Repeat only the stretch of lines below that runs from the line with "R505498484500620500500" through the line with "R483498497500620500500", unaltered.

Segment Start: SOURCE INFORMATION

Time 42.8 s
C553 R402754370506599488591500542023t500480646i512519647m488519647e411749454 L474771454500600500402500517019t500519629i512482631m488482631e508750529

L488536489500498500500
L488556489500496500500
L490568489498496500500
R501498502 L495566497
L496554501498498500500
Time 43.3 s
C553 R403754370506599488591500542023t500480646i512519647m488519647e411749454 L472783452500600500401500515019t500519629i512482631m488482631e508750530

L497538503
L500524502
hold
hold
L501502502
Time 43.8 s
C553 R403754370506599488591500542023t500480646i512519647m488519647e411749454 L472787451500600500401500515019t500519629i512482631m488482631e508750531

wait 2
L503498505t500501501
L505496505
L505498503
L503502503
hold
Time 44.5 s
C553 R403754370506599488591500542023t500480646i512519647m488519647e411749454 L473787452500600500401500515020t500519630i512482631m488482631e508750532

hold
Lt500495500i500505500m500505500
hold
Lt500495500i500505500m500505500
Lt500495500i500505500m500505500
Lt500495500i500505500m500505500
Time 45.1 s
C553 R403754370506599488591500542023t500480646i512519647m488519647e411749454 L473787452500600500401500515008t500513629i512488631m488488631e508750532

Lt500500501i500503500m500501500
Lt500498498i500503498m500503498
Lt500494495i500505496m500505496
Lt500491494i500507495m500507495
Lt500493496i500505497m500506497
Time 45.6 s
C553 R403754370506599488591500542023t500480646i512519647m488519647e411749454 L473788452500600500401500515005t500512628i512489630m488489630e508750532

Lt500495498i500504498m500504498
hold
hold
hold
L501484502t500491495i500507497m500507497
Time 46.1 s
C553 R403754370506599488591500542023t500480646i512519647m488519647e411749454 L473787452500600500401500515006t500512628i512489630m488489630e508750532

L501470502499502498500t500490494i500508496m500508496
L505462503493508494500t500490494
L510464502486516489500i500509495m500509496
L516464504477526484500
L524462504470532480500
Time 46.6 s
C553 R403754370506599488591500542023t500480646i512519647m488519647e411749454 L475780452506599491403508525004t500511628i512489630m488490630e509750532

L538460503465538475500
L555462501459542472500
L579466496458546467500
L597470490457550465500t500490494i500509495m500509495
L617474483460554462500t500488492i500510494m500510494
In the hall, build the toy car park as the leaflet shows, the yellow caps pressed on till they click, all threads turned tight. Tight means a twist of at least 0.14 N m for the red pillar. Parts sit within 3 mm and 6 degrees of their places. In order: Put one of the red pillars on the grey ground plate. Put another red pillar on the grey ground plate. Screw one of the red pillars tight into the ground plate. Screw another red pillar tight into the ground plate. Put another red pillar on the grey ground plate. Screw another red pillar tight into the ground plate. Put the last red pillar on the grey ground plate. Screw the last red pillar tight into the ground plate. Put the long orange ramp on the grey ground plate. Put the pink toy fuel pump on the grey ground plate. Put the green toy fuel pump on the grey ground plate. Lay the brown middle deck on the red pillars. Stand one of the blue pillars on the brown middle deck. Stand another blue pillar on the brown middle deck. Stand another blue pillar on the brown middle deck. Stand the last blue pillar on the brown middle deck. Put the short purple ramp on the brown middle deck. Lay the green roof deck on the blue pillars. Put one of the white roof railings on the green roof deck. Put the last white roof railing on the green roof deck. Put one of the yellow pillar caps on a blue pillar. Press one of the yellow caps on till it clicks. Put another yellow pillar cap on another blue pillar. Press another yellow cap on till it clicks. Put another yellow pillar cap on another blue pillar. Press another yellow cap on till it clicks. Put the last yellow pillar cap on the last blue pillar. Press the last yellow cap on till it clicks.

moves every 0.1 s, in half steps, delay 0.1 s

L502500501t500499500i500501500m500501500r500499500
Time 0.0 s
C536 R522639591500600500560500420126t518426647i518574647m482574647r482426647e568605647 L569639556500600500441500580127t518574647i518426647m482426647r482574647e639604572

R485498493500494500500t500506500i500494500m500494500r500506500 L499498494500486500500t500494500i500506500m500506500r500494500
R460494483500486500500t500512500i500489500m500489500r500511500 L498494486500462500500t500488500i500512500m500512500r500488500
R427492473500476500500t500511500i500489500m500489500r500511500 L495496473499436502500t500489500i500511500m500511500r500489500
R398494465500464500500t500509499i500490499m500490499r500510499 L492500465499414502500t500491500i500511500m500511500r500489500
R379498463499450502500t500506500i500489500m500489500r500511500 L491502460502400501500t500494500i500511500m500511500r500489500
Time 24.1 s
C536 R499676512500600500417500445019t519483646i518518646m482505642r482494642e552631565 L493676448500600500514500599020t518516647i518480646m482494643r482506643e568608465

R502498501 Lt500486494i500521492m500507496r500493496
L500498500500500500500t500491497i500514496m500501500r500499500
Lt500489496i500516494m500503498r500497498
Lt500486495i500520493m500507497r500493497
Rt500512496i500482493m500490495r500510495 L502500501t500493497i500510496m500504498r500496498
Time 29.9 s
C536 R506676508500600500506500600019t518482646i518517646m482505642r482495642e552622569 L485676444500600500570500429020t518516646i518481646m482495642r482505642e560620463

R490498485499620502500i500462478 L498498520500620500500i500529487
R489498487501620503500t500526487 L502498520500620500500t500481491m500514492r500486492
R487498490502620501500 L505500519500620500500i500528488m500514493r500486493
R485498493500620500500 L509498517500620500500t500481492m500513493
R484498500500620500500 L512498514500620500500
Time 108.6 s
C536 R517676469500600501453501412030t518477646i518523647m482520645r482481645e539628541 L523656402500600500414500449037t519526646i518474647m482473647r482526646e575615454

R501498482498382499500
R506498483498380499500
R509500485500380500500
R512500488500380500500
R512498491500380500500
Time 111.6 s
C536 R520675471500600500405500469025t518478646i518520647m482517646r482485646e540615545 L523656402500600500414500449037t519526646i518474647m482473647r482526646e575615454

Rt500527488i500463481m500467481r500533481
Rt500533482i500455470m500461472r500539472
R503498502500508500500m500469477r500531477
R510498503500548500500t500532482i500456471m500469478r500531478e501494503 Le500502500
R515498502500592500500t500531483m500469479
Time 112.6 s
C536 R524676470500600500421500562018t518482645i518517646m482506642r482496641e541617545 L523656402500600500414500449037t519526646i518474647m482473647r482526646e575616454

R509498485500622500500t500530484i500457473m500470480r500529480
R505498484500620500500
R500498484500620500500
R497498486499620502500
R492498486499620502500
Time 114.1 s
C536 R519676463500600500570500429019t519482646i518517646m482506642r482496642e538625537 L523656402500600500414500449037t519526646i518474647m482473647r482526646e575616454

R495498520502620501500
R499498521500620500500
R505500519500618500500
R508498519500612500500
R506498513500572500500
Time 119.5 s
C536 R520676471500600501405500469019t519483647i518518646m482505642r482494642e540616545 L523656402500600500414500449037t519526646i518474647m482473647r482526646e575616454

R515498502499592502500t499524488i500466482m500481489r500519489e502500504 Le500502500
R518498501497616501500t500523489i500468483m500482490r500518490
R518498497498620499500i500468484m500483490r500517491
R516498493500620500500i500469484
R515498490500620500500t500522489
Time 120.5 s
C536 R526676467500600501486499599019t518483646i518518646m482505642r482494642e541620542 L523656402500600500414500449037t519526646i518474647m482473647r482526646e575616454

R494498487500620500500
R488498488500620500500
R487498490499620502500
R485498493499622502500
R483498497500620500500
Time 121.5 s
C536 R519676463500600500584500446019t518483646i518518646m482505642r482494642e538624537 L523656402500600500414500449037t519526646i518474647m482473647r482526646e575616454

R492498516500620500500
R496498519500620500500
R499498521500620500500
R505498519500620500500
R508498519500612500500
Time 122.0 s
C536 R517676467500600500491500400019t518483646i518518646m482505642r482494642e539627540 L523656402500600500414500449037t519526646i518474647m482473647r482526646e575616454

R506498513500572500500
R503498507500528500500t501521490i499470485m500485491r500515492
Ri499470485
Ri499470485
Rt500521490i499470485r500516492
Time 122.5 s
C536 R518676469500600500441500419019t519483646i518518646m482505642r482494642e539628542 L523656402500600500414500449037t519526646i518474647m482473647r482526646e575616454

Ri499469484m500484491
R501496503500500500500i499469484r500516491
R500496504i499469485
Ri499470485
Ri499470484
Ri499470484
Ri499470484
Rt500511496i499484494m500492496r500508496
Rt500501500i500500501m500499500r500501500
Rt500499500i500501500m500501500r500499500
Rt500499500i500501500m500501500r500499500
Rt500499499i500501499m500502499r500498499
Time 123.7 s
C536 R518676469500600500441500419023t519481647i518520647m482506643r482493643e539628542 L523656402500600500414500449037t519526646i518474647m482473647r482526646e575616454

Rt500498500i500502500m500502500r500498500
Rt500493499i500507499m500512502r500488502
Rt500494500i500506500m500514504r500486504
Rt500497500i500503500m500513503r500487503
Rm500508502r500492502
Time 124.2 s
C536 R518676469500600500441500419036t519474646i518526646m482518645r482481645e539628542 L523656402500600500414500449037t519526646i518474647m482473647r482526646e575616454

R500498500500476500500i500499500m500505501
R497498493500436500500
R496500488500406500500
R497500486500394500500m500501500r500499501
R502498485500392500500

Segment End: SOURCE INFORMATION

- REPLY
R505498484500620500500
R500498484500620500500
R497498486499620502500
R492498486499620502500
Time 114.1 s
C536 R519676463500600500570500429019t519482646i518517646m482506642r482496642e538625537 L523656402500600500414500449037t519526646i518474647m482473647r482526646e575616454

R495498520502620501500
R499498521500620500500
R505500519500618500500
R508498519500612500500
R506498513500572500500
Time 119.5 s
C536 R520676471500600501405500469019t519483647i518518646m482505642r482494642e540616545 L523656402500600500414500449037t519526646i518474647m482473647r482526646e575616454

R515498502499592502500t499524488i500466482m500481489r500519489e502500504 Le500502500
R518498501497616501500t500523489i500468483m500482490r500518490
R518498497498620499500i500468484m500483490r500517491
R516498493500620500500i500469484
R515498490500620500500t500522489
Time 120.5 s
C536 R526676467500600501486499599019t518483646i518518646m482505642r482494642e541620542 L523656402500600500414500449037t519526646i518474647m482473647r482526646e575616454

R494498487500620500500
R488498488500620500500
R487498490499620502500
R485498493499622502500
R483498497500620500500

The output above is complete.